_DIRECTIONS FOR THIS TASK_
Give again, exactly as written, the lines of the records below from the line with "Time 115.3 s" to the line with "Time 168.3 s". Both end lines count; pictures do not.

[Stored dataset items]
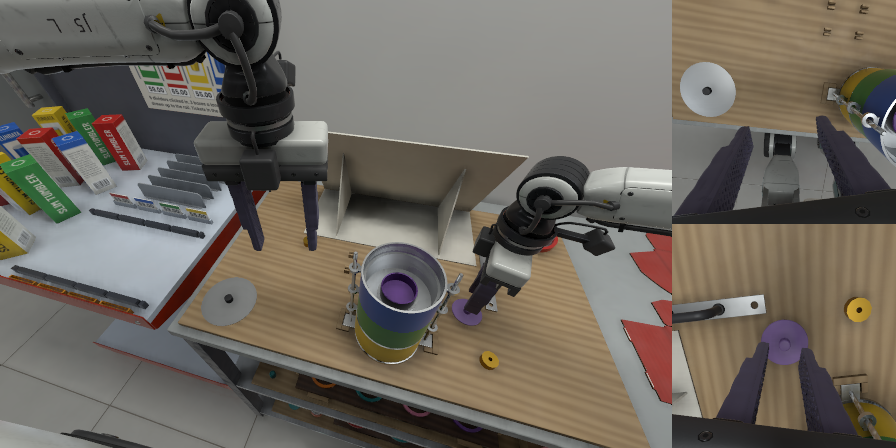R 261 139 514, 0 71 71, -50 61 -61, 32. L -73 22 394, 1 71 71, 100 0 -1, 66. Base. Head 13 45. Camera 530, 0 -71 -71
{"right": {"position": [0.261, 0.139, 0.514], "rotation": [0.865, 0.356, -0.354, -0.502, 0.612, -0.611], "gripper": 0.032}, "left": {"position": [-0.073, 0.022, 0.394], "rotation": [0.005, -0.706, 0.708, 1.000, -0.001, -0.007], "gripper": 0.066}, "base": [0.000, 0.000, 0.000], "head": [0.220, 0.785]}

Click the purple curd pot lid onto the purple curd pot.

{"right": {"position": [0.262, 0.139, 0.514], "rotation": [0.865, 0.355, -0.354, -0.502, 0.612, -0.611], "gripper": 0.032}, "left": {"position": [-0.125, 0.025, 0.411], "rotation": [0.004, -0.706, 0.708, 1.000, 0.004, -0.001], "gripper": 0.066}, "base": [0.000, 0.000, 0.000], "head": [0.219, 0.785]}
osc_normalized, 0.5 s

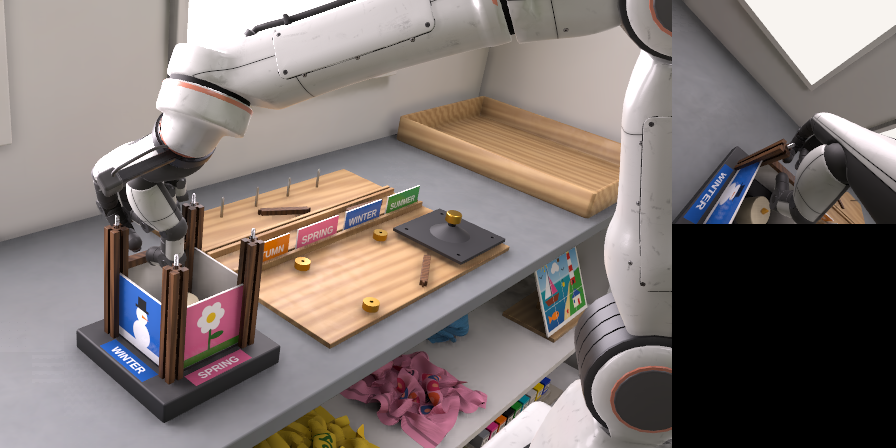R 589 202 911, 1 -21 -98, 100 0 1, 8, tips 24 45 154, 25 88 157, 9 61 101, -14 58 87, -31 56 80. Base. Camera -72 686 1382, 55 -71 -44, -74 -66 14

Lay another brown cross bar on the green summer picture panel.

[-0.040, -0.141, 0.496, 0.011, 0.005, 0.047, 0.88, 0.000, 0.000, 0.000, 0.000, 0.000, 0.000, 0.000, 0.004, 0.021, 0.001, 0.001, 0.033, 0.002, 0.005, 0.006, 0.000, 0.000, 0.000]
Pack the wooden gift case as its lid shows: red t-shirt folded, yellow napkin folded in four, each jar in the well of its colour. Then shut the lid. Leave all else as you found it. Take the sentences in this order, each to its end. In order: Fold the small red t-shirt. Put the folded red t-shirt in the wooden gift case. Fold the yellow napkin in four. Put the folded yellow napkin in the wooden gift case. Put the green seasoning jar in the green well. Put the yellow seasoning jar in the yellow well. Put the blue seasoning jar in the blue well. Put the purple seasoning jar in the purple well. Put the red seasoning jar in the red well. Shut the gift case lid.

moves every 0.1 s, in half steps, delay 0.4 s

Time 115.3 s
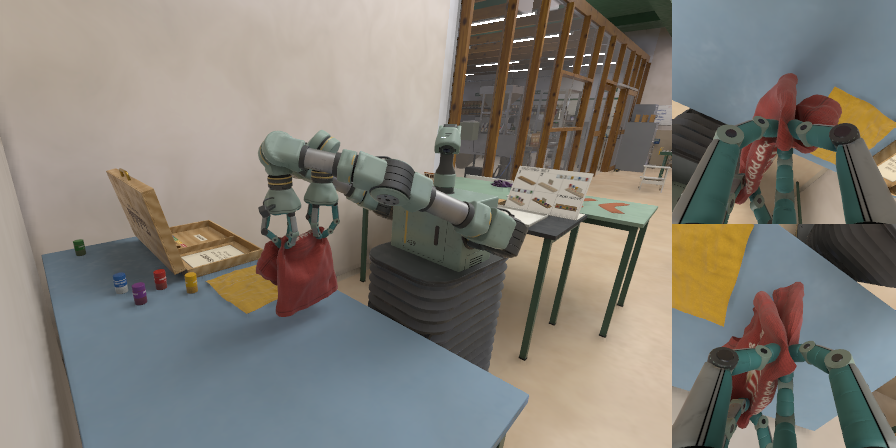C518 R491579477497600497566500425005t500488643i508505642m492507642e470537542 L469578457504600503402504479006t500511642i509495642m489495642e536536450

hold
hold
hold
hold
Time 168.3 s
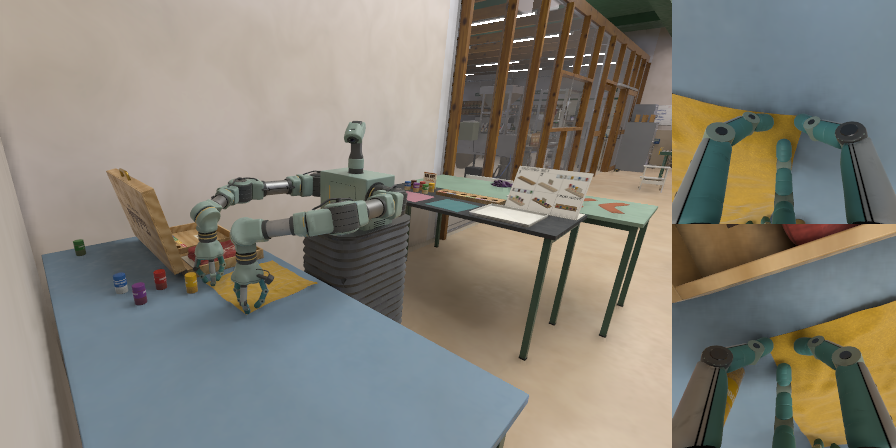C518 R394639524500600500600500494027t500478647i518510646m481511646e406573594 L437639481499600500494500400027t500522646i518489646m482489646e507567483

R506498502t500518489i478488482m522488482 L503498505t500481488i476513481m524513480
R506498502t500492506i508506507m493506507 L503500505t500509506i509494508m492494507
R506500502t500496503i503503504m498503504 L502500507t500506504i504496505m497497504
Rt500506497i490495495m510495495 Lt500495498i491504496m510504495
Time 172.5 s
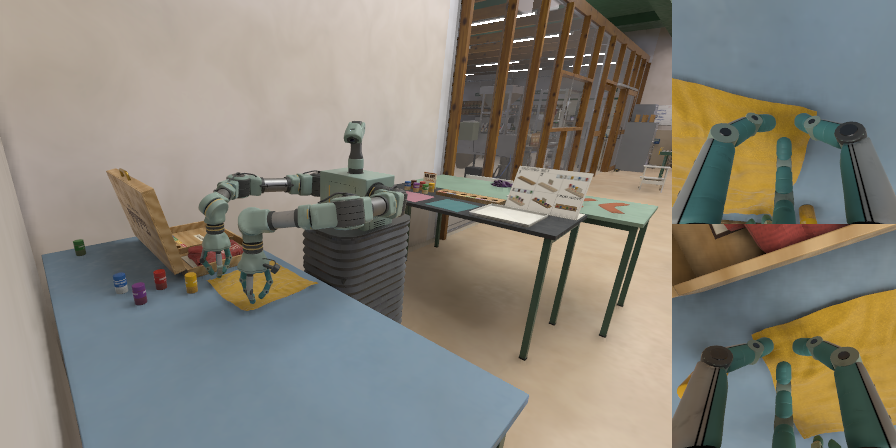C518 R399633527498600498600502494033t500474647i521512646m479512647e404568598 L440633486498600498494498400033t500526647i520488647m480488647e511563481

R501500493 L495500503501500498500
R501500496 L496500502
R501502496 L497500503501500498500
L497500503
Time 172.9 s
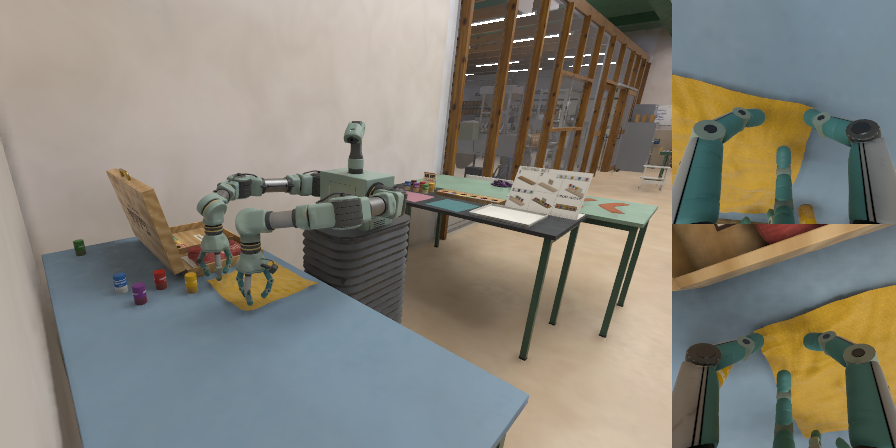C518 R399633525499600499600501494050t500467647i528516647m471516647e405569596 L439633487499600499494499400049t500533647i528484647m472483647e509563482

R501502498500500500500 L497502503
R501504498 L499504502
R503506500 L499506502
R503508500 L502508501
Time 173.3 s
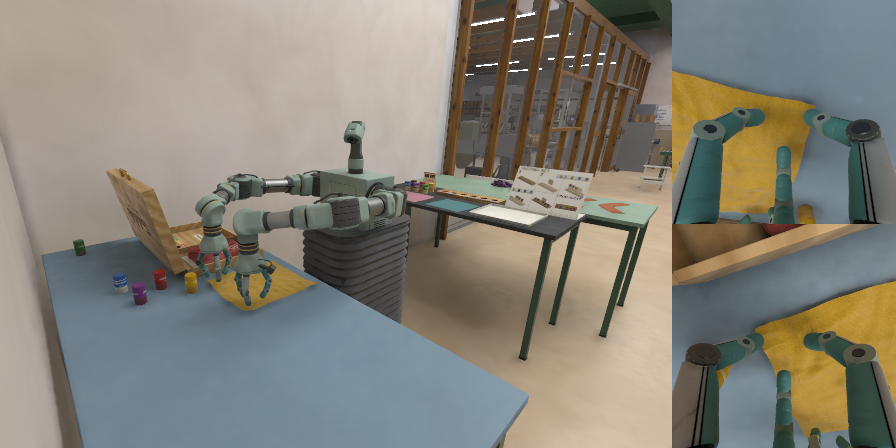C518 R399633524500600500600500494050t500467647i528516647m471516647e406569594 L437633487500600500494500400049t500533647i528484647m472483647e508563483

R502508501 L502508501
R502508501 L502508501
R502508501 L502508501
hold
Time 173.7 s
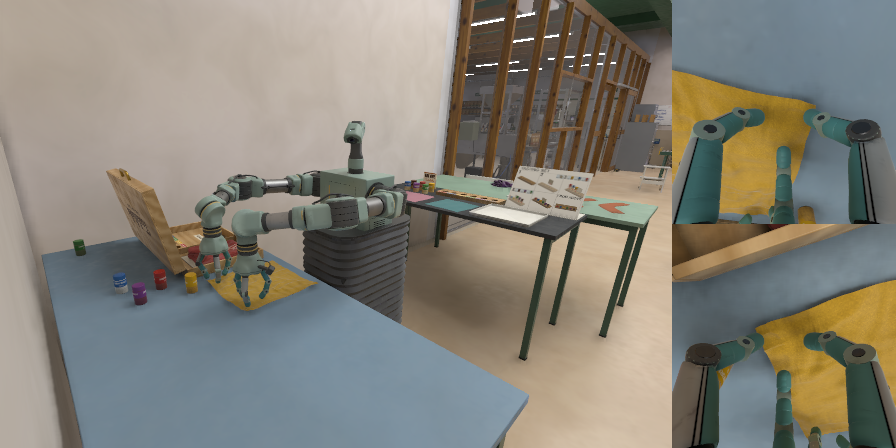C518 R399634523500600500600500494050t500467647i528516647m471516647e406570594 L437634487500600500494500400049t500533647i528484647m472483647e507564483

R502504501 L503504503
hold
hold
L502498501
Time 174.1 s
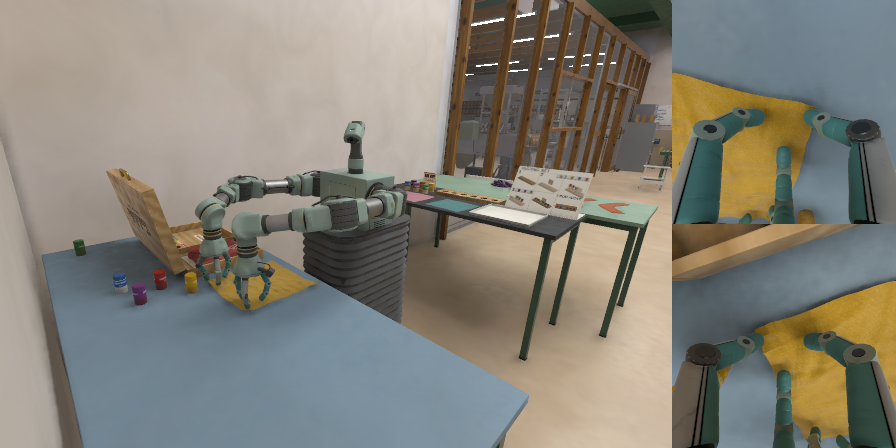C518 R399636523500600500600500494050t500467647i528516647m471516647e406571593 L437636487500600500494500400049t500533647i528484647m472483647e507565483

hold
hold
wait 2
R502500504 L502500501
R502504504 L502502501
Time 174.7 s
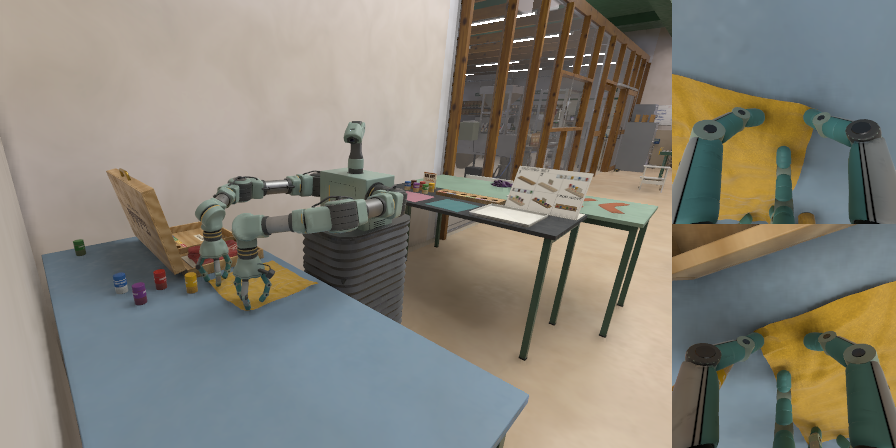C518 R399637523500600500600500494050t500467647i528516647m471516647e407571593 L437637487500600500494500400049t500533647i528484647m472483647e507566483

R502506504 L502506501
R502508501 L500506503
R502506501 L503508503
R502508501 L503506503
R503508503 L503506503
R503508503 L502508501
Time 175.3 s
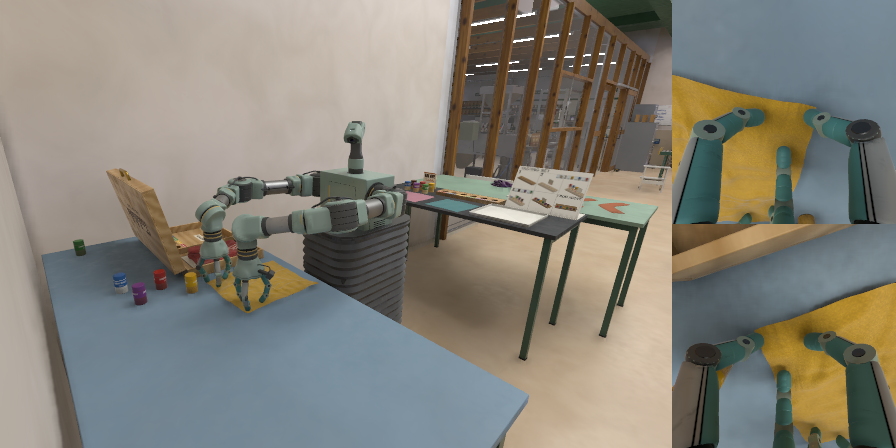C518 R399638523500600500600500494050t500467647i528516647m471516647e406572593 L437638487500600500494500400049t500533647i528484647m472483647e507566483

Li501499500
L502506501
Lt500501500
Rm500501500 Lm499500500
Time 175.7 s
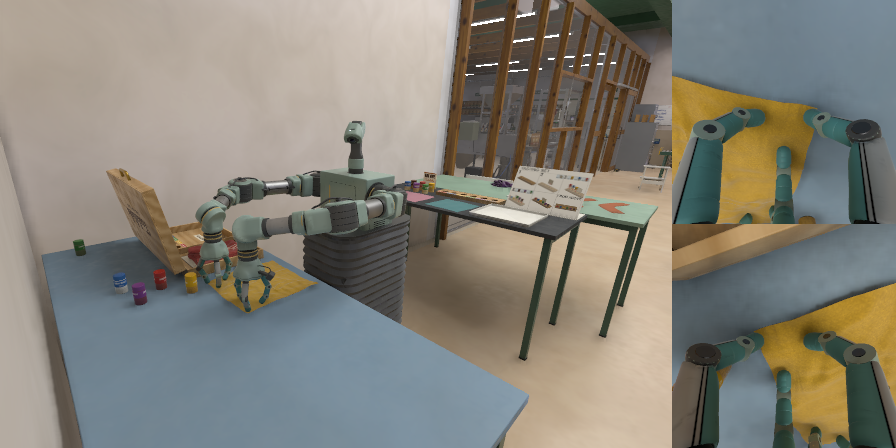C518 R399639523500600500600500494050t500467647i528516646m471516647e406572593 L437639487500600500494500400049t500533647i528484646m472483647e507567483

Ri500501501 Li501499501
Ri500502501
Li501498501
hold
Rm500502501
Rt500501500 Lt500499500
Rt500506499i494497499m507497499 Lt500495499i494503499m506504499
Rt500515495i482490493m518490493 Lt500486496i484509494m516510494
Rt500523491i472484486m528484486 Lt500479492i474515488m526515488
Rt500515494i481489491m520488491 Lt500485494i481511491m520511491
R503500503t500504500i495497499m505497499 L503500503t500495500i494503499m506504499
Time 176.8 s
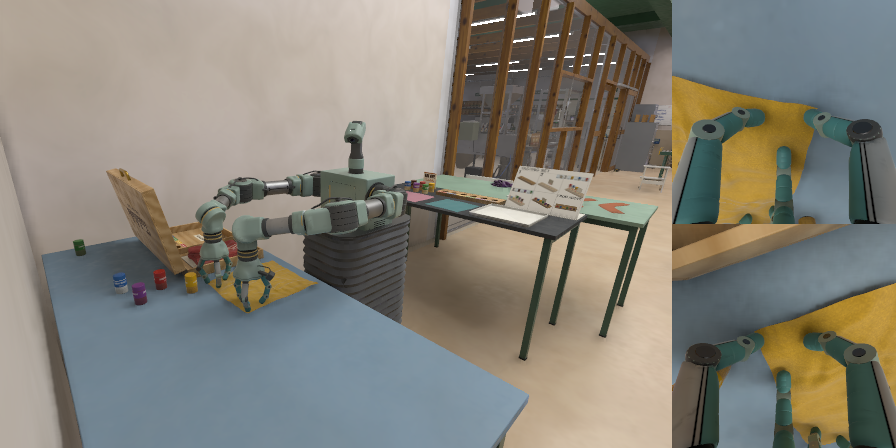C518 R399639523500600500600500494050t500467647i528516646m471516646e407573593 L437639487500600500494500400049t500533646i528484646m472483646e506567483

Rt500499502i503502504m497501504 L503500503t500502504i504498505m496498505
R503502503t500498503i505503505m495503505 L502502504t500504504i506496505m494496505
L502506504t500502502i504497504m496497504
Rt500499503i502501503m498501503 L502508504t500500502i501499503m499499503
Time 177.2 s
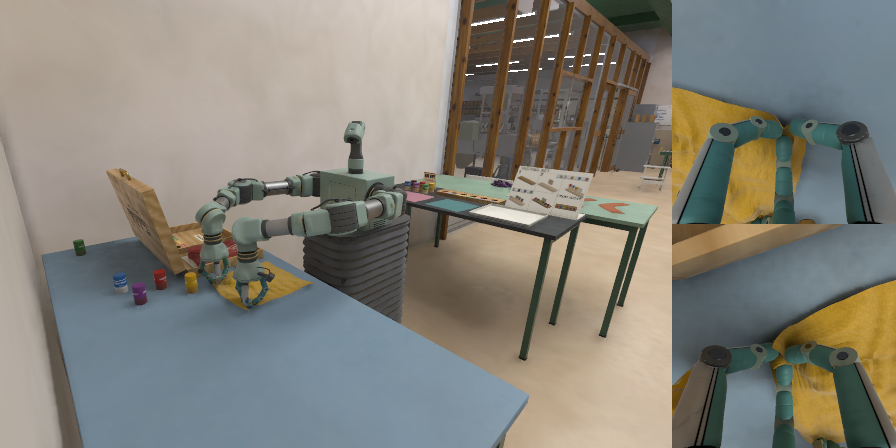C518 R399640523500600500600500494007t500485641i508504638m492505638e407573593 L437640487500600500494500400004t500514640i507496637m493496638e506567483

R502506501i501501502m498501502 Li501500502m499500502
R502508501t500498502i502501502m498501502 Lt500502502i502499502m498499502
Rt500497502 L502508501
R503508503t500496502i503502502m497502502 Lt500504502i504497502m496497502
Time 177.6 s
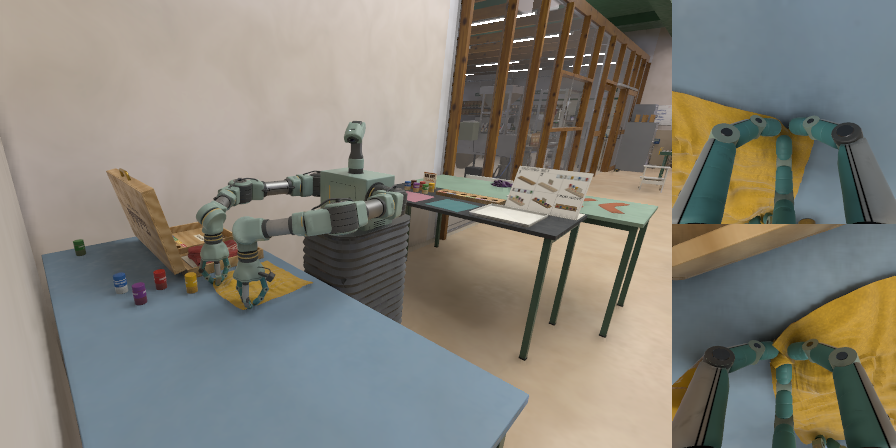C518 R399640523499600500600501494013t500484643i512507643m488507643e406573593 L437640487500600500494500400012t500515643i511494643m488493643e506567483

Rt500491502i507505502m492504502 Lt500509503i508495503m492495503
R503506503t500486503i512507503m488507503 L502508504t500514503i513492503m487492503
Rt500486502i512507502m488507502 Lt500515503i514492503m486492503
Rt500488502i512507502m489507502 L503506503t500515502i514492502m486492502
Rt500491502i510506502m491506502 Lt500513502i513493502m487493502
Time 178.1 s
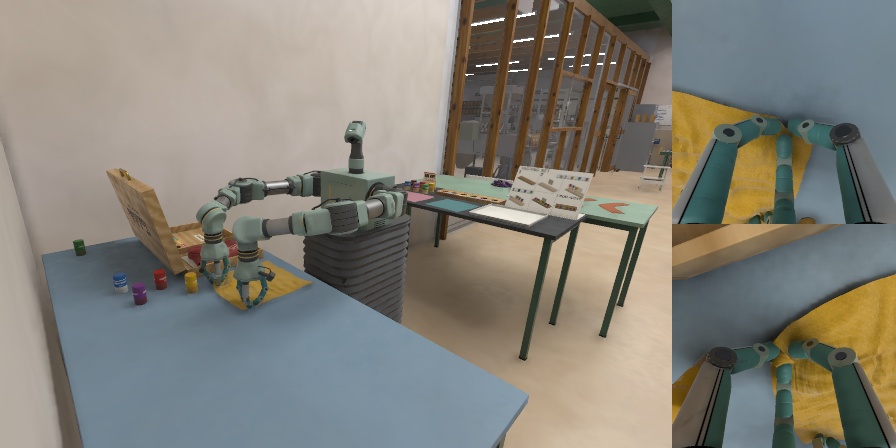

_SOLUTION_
Time 115.3 s
C518 R491579477497600497566500425005t500488643i508505642m492507642e470537542 L469578457504600503402504479006t500511642i509495642m489495642e536536450

hold
hold
hold
hold
Time 168.3 s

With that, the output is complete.